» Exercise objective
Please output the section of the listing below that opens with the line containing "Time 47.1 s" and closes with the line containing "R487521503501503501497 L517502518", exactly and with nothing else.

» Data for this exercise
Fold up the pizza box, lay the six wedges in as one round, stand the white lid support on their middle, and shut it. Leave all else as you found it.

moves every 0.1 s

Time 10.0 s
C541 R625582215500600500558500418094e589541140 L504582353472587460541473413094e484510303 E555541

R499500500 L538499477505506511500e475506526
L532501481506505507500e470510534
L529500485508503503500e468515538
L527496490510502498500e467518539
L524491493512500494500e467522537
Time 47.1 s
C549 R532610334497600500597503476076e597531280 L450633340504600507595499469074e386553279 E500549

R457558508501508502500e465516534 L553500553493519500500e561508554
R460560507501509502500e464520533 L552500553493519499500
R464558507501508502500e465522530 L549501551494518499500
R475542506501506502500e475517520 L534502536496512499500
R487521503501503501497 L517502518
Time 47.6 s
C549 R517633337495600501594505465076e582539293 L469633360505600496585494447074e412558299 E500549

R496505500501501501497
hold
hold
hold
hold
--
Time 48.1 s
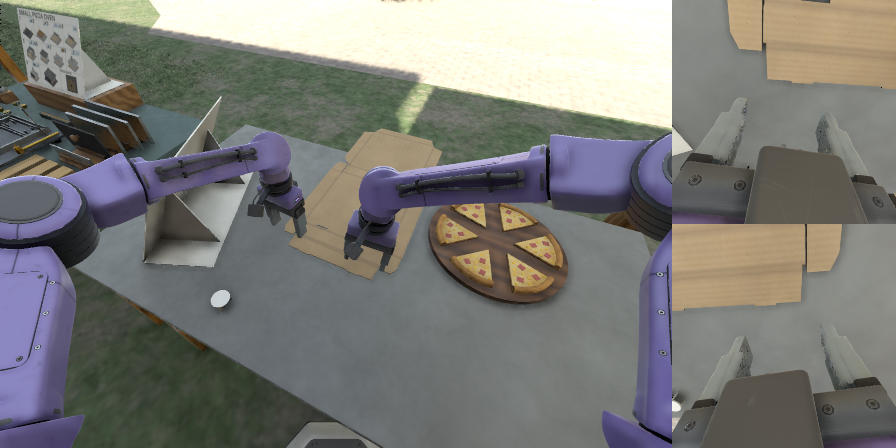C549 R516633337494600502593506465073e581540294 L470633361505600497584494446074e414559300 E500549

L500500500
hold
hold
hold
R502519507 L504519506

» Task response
Time 47.1 s
C549 R532610334497600500597503476076e597531280 L450633340504600507595499469074e386553279 E500549

R457558508501508502500e465516534 L553500553493519500500e561508554
R460560507501509502500e464520533 L552500553493519499500
R464558507501508502500e465522530 L549501551494518499500
R475542506501506502500e475517520 L534502536496512499500
R487521503501503501497 L517502518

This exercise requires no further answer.